I guess I'm just saying that if we "completely
rethink" what we do, that we do not have to offer
regressive solutions nor make excuses (nor consider
it somehow wonderful that we execute at 50% of some
optimized C++ compiler<g>). The instrument is one
of our own devising in logic: logical equivalence.
"This is utterly preposterous. You can't toss out
an issue just by contradicting it."
To spite you I could but I won't.<g> You must
understand that everytime an AI expert system or a
Prolog program executes it does so in "real time"
even though is has (logically) performed an
exhaustive true/false test of every enumeration of
input variable states. Whether it takes seconds,
minutes, hours, or days.
The machine I'm writing this with is a 200MHz
Pentium Pro which leads me to believe that it is
200,000,000 times faster than I am at my age 68.<g>
If you don't buy that number, then pick a lower
value, say 200,000. ["How do I love thee? Let me
count the ways."] Consider the expression "(A + B)

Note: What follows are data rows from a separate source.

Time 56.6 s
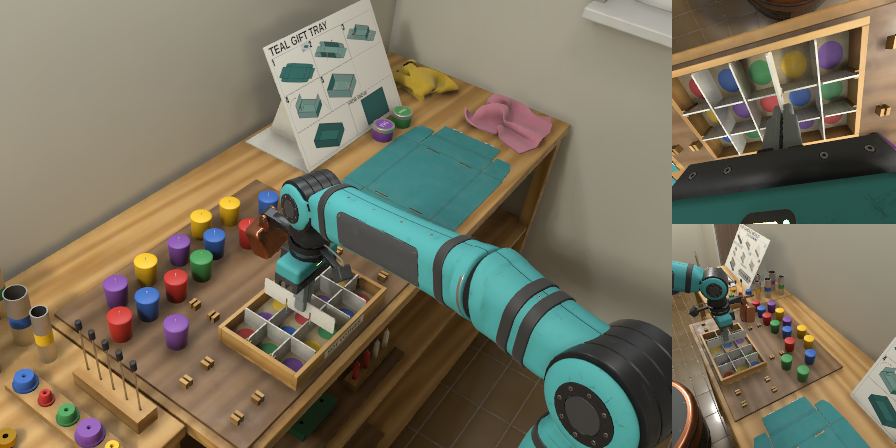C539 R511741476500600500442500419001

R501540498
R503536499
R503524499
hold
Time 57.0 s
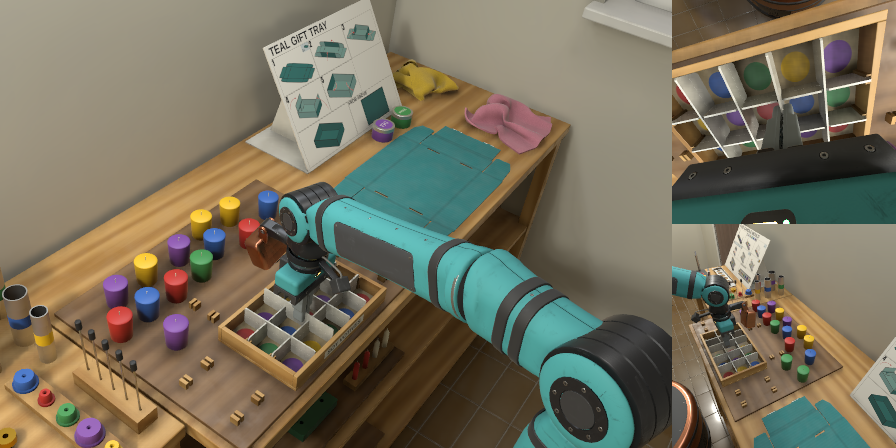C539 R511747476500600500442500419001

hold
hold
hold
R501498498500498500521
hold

/ (C * D**E). We already know that this infix
operator form we will change to a postfix notation
(a la Forth or RPN) as part of the internal
optimization. Already we "ignore" what the user
has written though we maintain its logical
equivalence. Pick any machine architecture and I
will guarantee that there are not 200,000 different
ways of expressing the optimized form. There may
be ten or a hundred or at least one (to insure that
it is "true"). Have a program with a million such
expressions of whatever complexity you like. No
single application, including an operating system,
exists with this number of computations. This is
realizable in "real time", even if it is days.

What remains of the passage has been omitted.